State v. Roberge

642 S.W.2d 716, 1982 Tenn. LEXIS 439
CourtTennessee Supreme Court
DecidedDecember 6, 1982
StatusPublished
Cited by48 cases

This text of 642 S.W.2d 716 (State v. Roberge) is published on Counsel Stack Legal Research, covering Tennessee Supreme Court primary law. Counsel Stack provides free access to over 12 million legal documents including statutes, case law, regulations, and constitutions.

Bluebook
State v. Roberge, 642 S.W.2d 716, 1982 Tenn. LEXIS 439 (Tenn. 1982).

Opinion

OPINION

HARBISON, Justice.

Appellant was convicted of possession of a controlled substance for resale and was sentenced to serve seven to ten years in the penitentiary. 1 Some seventy-four pounds of peyote cactus buttons containing mescaline, a Schedule I drug, were found in a duffel bag in the trunk of an automobile in which appellant was riding when the vehicle was stopped by Highway Patrol officers on February 24, 1979. The only issue on appeal is whether the trial court erred in overruling appellant’s motion to suppress this evidence.

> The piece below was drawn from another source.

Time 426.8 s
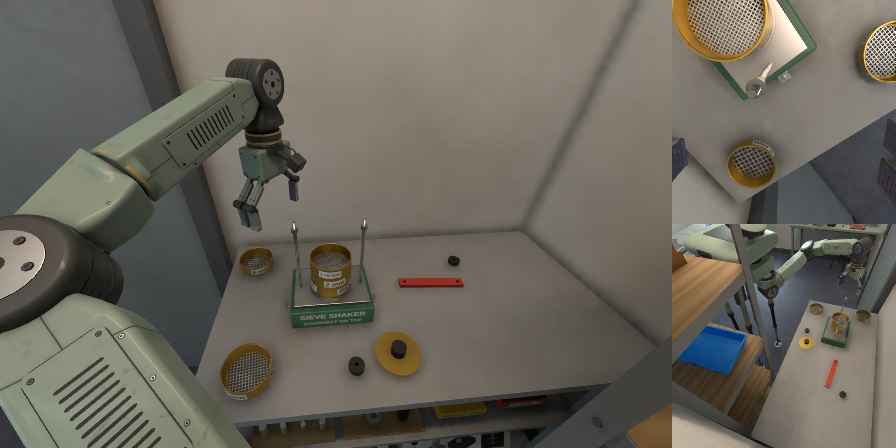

The Court of Criminal Appeals held that the officers had properly opened the trunk of the vehicle in order to inventory its contents. The majority held that the officers had properly opened the unlocked duffel bag in the course of making their inventory, but there was a dissenting opinion with respect to that issue. This Court granted review of the present case, along with several others, in order to consider the proper scope of an inventory procedure in connection with the impoundment of an automobile.

A serious question was raised in the present case, however, as to the standing of appellant and of a codefendant who was tried with him to challenge the search. The Court of Criminal Appeals concluded that the codefendant lacked standing and affirmed his conviction upon that basis. Since the vehicle in which appellant Ro-berge was riding as a passenger was rented jointly to him and to another person, the Court of Criminal Appeals held that he had sufficient standing to challenge the inventory procedure. The State in this Court has again raised the issue of standing, and we believe that the record is such that appellant has not shown sufficient standing to *718 challenge the opening of the duffel bag and the inventory of its contents. We agree with the Court of Criminal Appeals that he probably did have sufficient standing to challenge the opening of the trunk of the automobile, but at the suppression hearing he was not shown to have any interest, possessory or otherwise, in the duffel bag or anything in it. Indeed the proof was entirely to the contrary.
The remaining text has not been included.